Thursday, July 16, 2009

Loverly

Do you ever have moments or days when you just feel so full of love you fear you might burst? I have them every once in a while. I feel like I don't have enough people in my life to properly distribute such amounts of love. I want to hug everyone and tell them I love them (it's times like these that I'm grateful for my shyness). I want to smile as big as my mouth will allow and laugh to the sky. because life feels just that good. It has those moments when I wish I had someone I could just run up to and hold for an indefinite amount of time. Just be in the moment and feel completely at peace and so very very happy. bask in the joy.

Sometimes I wonder if I'll ever find someone deserving of my love. That sounds selfish and conceited, I know.
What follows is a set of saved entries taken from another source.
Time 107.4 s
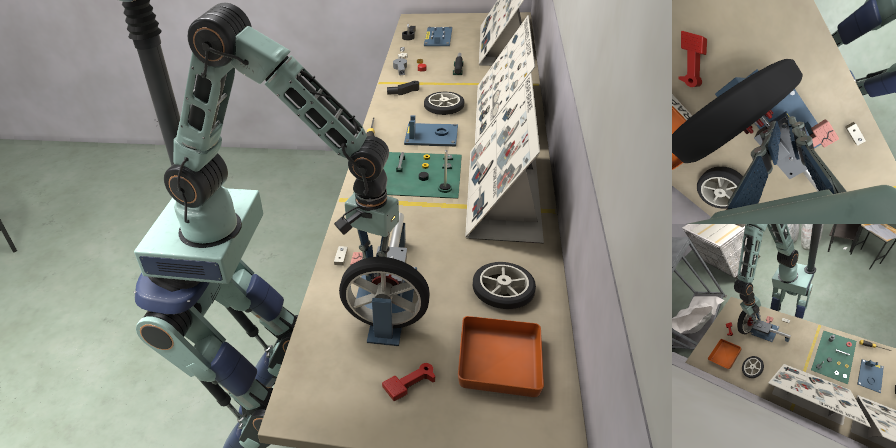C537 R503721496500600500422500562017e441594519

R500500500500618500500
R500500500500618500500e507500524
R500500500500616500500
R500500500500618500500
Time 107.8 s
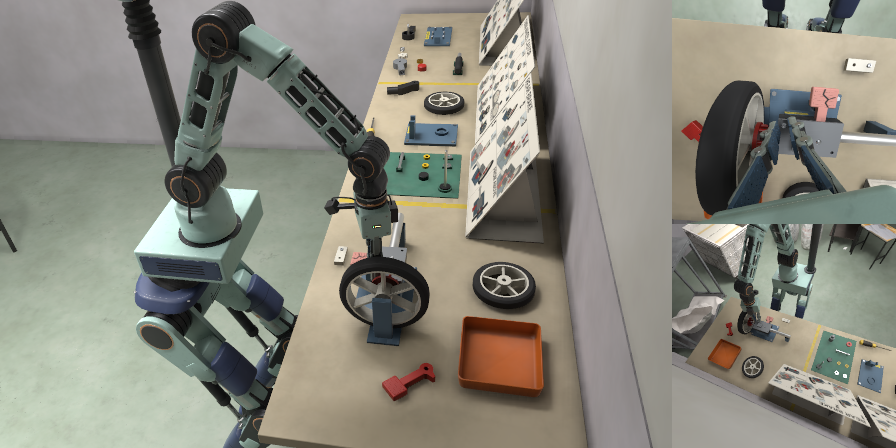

But, I think of all the people out there who could take advantage, who I would willingly give all I had for, only to be selfishly abandoned. left with nothing.

Is there really someone out there who will understand the importance of such a gesture? who will stay with me forever? who will deserve all the love i have to give, because he will in turn be giving such love to me?

I hope I have these moments the rest of my life. So when I have kids I can snatch them up and hug and tickle them until they laugh uncontrollably and I can hear the love and happiness that I feel. So when I have a husband I can surprise him at work with a piece of chocolate cake that we can share at his desk and laugh at all the silly things in our wonderful lives.

2 comments:

Kasey Strong said...

Wow, Ali. Your posts are deep. I miss you.

Unknown said...

LOVE this post. I have those days, but I need them more often. We have so many people to love! And you WILL find someone to love and who will love you. And then you'll have those little babies to squeeze and kiss!